The Narendra Modi government has flagged off its enhanced Africa diplomacy, which will be telescoped in India’s External Affairs Minister Sushma Swaraj’s first bilateral visit to two key partners of New Delhi in the resurgent African continent – Tanzania and South Africa.
The forthcoming African safari of Mrs Swaraj will cohere the trinity of India’s engagement with Africa that pivots around three Ts: Trade, Training and Technology.
Setting stage for India-Africa summit
The minister’s interactions with her counterparts in Dar es Salaam and Pretoria are going to focus primarily on stepping up bilateral relations across the spectrum, but will also involve some preliminary consultations on the evolving agenda of the third edition of the India-Africa Forum Summit (IAFS-III) in New Delhi later this year.
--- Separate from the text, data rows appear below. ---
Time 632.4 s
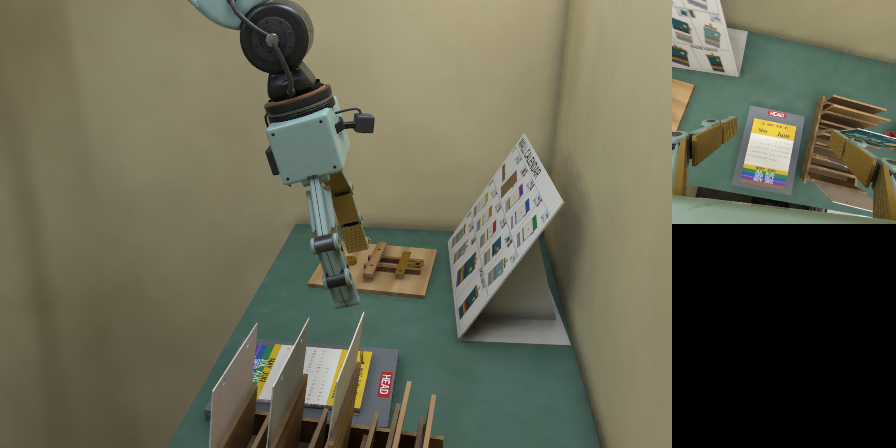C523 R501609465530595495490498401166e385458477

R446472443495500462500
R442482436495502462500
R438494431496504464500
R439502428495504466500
This will be the Modi government’s first summit-level interaction with the leaders of African countries, and promises to be bigger and grander than the previous two summits in New Delhi and Addis Ababa. The IAFS-III will be the first time India will be inviting leaders of all African countries, as opposed to the earlier Banjul formula which envisaged the participation of African leaders in the summit as heads of the Regional Economic Communities.
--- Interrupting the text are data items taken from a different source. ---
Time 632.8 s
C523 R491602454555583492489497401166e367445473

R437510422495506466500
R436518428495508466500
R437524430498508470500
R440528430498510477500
The March 28-31 visit of Mrs Swaraj, which was formally announced by Syed Akbaruddin, the spokesperson of India’s external affairs ministry on March 20, will be watched closely in the continent as this will signal the Modi government’s desire to raise the bar for this vibrant multi-faceted relationship that some feel was not given enough attention during the first few months of the new Indian government. Prime Minister Modi recently visited Mauritius and Seychelles, two crucial littoral states of the Indian Ocean, but the visit was more in the context of New Delhi’s maritime diplomacy. Mrs Swaraj had also visited Mauritius last year, but this will be her first exclusive visit focused on sub-Saharan Africa.
Tanzania: Knowledge and Development
In Dar es Salaam, which literally means the abode of peace, the discussions are expected to focus on enhancing trade and investment and upscaling developmental cooperation. India-Tanzania bilateral trade is already thriving at $4 billion, but there is clearly scope to do much more, with the East African economy performing well on key economic indices.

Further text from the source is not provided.